Ricetta d'Autore

Caldacassata la "Montanara" diventa un dolce

Ricetta di Antonio Sorrentino caricata il 14 Nov 2016 alle 09:51

Descrizione

Una bella cassata! Secondo la leggenda la Cassata avrebbe origini arabe, e il suo nome deriverebbe dal Quas'at la casseruola dove veniva lavorata la tuma, il formaggio fresco che in origine sarebbe stato unito con zucchero di canna e infornato, ricoperto da un impasto di pane (ebbene si, nella nostra Conca d' oro vi erano un tempo piantagioni di una locale canna da zucchero). In seguito sarebbe nata la cassata più nota, quella coloratissima ormai simbolo della pasticceria italiana.
Oggi tentiamo d' inventare, innovare e rivisitare, perchè la "bella cassata" la spunta su tutto, e l' uomo di casa ha gusti molto tradizionali in fatto di dolci. Trattasi di cassata, sì, ma fritta, un dolce tipico della pasticceria tradizionale protagonista assoluto al momento del dolce nelle tavole di Natale. Anche questa versione insieme alle altre "sorelle" la tradizionale siciliana, la napoletana, la Oplontis è ricca, sfarzosa e impreziosita dai variopinti frutti canditi.
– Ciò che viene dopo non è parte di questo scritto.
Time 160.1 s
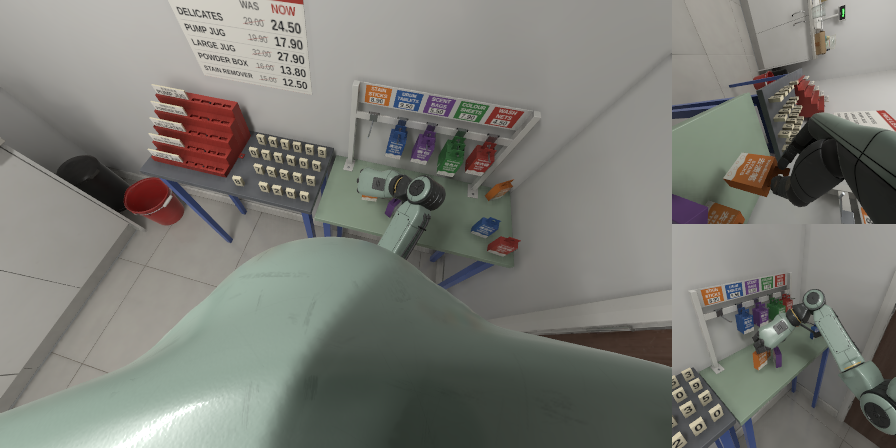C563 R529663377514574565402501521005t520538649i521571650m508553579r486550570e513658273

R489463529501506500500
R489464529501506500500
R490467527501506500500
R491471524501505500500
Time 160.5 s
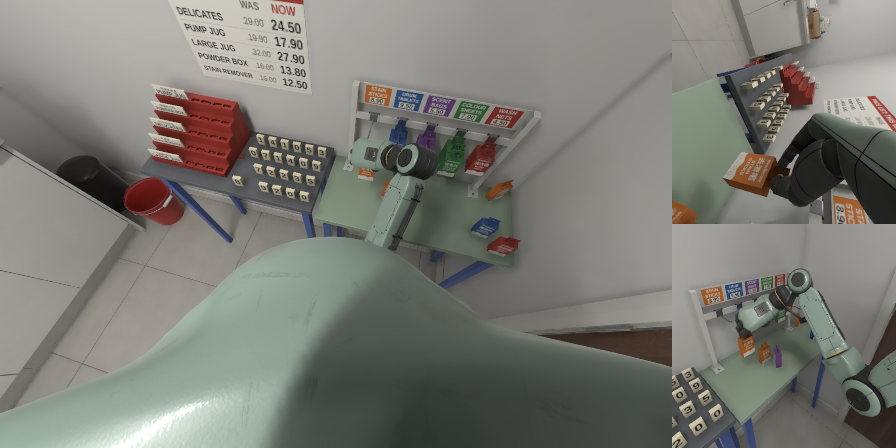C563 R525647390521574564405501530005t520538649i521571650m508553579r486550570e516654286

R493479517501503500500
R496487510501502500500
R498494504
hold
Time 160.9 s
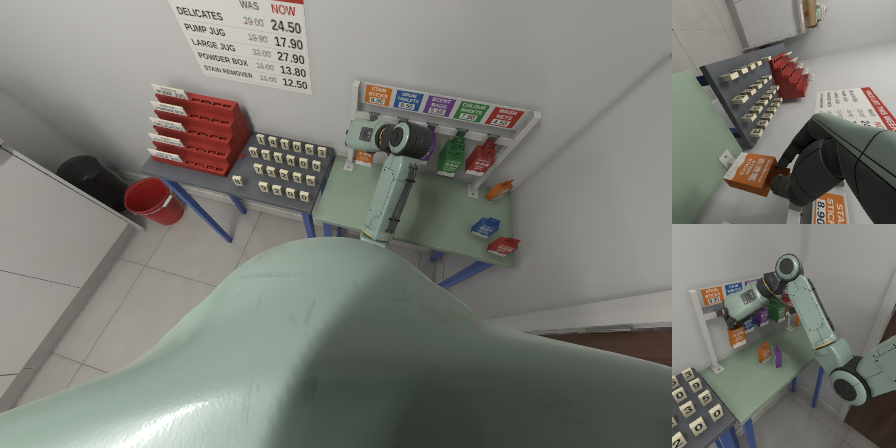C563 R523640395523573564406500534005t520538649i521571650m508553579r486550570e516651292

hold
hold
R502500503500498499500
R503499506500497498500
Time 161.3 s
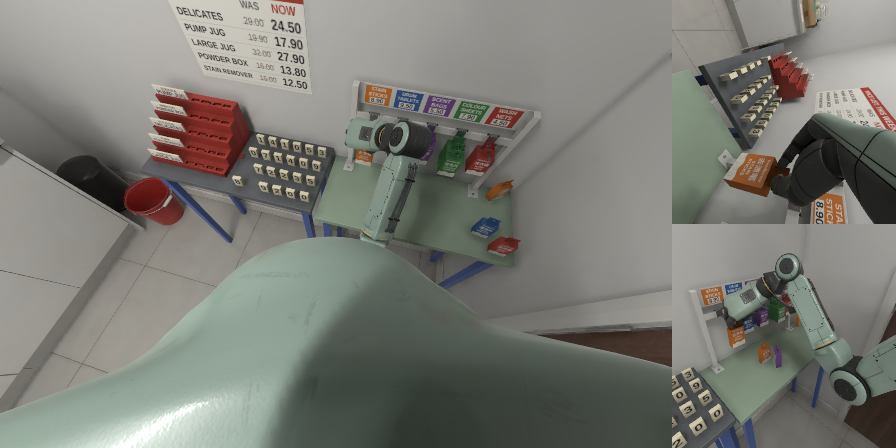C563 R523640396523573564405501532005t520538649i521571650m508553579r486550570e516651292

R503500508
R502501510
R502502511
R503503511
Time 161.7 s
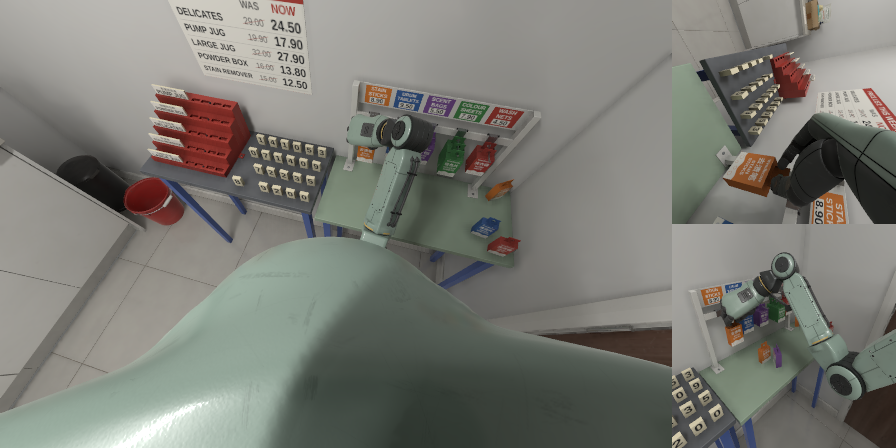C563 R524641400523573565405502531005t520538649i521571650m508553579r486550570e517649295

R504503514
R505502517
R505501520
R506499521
Gustando la ricetta ti sentirai: Felice
Difficoltà:
Tempo di preparazione: 2 ore

Ingredienti per 10 persone

Per la pasta
250 g di farina "00"
250 g di farina di Manitoba
50 g di strutto o sugna o olio di semi
10 g di sale fino
12,5 g di lievito di birra
12 g di zucchero
350 g di acqua
olio per friggere

Per la farcitura
600 g ricotta di bufala
180 g zucchero a velo
30 g canditi misti o arancio
70 g gocce o scaglie di cioccolato
un pizzico di vanillina o vaniglia pura
n. 10 ciliegie candite
10 ml liquore strega
mandorle tostate q.b.

Preparazione

In una ciotola sciogliete il lievito e la sugna con acqua e zucchero.
Aggiungete la metà della farina, mescolate e unite il sale, lavorando molto energicamente l' impasto per alcuni minuti.
Unite, poco alla volta, la farina restante e continuate ad amalgamate il composto fino a che non si stacchi dalle pareti della ciotola.
Trasferite l'impasto su un piano e lavoratelo energicamente per circa 20 minuti.
Formate un panetto, copritelo con un panno e fate riposare per 1 ora.
Dividete l' impasto ottenuto in panetti da 100 g metterete a lievitare coperti almeno per 1 ora.

Se necessario setacciare la ricotta di bufala, incorporare lo zucchero a velo, vanillina e lavorarla delicatamente fino al completo assorbimento dello zucchero.
Aggiungere i canditi tagliati a dadini, gli agrumi, il cioccolato e un bicchierino di liquore strega.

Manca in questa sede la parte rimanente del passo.